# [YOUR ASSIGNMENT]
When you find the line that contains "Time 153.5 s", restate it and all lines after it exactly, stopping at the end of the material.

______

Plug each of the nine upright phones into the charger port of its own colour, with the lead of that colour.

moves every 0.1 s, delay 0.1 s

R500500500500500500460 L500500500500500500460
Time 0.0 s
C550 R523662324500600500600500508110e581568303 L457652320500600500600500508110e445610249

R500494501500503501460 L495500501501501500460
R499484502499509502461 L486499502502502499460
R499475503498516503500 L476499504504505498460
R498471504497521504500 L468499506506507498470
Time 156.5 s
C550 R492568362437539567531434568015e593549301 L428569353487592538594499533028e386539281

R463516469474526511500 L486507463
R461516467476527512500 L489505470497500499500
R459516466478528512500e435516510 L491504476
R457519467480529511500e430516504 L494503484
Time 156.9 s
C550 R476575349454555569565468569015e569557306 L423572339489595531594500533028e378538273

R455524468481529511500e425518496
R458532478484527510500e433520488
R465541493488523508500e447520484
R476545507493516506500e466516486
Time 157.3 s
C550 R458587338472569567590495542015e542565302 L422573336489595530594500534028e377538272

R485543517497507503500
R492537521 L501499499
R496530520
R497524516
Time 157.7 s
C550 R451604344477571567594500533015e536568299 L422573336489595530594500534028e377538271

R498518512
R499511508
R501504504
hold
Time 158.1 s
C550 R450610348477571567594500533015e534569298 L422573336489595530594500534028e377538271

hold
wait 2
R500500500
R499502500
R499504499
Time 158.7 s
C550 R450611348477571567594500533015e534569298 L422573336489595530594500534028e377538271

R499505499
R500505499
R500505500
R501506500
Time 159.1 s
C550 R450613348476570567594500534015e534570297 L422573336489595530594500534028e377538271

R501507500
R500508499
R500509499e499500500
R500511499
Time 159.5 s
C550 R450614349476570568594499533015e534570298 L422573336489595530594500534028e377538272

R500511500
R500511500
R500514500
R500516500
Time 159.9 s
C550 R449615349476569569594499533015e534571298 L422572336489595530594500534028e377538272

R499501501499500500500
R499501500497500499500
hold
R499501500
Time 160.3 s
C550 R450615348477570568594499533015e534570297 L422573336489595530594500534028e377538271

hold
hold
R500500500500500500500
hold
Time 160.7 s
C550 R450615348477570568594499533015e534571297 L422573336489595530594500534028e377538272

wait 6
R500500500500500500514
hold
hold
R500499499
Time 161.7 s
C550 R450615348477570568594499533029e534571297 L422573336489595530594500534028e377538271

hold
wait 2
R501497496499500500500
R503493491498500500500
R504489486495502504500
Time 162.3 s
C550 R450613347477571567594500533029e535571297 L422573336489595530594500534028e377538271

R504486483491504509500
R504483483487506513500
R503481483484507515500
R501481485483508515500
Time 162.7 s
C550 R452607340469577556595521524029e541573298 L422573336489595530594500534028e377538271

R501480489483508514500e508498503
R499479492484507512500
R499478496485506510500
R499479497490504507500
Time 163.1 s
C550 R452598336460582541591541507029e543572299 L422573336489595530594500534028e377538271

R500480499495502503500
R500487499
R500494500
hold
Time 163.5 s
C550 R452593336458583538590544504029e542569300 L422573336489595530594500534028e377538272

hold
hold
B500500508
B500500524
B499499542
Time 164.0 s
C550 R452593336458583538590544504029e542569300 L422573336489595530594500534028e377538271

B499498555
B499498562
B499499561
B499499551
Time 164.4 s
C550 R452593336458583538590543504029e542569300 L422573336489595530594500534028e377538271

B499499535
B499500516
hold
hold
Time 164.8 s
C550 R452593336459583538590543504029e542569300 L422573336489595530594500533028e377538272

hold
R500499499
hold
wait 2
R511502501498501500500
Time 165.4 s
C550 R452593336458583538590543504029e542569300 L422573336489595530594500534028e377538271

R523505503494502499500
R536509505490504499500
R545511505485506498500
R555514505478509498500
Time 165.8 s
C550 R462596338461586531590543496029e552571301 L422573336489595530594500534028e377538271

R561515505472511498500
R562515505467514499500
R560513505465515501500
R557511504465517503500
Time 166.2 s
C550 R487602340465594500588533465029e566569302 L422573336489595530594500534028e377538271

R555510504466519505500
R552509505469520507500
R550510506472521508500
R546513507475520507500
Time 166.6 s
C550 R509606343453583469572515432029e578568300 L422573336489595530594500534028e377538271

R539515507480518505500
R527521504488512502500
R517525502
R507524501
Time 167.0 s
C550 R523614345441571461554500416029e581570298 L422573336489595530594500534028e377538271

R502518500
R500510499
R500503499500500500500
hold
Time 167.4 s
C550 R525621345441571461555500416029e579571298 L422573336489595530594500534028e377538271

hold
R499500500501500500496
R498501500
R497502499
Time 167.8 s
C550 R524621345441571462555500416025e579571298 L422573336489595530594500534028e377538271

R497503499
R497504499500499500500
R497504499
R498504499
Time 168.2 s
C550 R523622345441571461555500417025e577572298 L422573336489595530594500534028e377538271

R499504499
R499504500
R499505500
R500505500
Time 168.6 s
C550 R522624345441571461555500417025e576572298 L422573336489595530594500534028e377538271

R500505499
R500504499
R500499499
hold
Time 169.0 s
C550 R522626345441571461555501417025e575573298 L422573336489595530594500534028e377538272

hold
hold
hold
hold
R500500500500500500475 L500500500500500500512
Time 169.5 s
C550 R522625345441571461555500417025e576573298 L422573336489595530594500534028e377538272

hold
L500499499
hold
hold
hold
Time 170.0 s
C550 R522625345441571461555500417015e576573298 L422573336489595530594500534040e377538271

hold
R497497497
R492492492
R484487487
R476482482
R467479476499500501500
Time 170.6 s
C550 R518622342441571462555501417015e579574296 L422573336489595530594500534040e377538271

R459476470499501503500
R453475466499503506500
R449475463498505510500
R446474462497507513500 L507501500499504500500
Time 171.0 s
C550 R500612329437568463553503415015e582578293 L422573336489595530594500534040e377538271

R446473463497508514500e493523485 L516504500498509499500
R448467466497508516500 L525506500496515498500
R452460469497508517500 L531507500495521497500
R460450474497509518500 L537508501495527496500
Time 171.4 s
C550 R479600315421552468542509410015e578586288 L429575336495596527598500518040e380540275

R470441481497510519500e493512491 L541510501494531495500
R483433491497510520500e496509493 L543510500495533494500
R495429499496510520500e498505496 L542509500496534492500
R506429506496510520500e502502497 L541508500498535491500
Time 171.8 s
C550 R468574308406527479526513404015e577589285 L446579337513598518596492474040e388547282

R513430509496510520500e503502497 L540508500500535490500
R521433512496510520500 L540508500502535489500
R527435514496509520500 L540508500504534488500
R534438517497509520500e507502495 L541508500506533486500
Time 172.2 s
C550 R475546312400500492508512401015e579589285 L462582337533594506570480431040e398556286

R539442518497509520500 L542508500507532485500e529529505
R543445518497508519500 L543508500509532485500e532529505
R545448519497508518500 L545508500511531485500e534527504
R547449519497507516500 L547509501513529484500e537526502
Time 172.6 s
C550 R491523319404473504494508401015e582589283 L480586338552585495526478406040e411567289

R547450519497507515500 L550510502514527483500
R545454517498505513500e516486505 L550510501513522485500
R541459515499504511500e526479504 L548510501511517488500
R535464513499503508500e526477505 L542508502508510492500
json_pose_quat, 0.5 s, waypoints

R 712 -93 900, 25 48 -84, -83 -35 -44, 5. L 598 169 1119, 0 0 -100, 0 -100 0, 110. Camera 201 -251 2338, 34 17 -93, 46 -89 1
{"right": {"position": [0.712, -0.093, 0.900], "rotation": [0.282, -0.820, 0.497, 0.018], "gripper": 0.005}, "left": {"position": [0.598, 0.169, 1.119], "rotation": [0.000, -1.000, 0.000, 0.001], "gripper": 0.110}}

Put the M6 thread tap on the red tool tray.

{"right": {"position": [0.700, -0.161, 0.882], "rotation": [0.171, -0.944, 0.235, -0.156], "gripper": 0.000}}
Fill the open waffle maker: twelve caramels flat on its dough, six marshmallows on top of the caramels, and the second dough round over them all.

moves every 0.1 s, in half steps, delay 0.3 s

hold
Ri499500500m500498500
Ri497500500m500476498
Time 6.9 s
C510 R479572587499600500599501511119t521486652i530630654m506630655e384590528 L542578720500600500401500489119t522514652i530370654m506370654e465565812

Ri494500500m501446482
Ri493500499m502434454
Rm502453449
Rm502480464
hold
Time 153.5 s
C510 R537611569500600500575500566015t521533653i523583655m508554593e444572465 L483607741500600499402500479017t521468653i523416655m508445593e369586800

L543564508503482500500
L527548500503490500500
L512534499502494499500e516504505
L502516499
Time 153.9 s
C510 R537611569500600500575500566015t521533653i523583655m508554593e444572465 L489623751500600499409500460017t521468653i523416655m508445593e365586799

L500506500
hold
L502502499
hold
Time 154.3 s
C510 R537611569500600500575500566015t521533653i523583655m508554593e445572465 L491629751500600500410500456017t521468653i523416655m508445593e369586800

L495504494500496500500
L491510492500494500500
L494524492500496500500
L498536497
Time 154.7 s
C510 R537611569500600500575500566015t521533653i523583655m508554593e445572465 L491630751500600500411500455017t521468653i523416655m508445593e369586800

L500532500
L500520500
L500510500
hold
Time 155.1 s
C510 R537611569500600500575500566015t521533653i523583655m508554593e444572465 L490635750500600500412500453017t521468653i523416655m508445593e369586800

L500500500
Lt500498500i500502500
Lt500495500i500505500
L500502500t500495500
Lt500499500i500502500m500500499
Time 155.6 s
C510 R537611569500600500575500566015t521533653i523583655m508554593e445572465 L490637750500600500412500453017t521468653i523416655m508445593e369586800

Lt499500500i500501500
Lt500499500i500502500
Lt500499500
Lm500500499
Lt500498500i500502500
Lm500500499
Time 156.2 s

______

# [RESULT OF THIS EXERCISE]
Time 153.5 s
C510 R537611569500600500575500566015t521533653i523583655m508554593e444572465 L483607741500600499402500479017t521468653i523416655m508445593e369586800

L543564508503482500500
L527548500503490500500
L512534499502494499500e516504505
L502516499
Time 153.9 s
C510 R537611569500600500575500566015t521533653i523583655m508554593e444572465 L489623751500600499409500460017t521468653i523416655m508445593e365586799

L500506500
hold
L502502499
hold
Time 154.3 s
C510 R537611569500600500575500566015t521533653i523583655m508554593e445572465 L491629751500600500410500456017t521468653i523416655m508445593e369586800

L495504494500496500500
L491510492500494500500
L494524492500496500500
L498536497
Time 154.7 s
C510 R537611569500600500575500566015t521533653i523583655m508554593e445572465 L491630751500600500411500455017t521468653i523416655m508445593e369586800

L500532500
L500520500
L500510500
hold
Time 155.1 s
C510 R537611569500600500575500566015t521533653i523583655m508554593e444572465 L490635750500600500412500453017t521468653i523416655m508445593e369586800

L500500500
Lt500498500i500502500
Lt500495500i500505500
L500502500t500495500
Lt500499500i500502500m500500499
Time 155.6 s
C510 R537611569500600500575500566015t521533653i523583655m508554593e445572465 L490637750500600500412500453017t521468653i523416655m508445593e369586800

Lt499500500i500501500
Lt500499500i500502500
Lt500499500
Lm500500499
Lt500498500i500502500
Lm500500499
Time 156.2 s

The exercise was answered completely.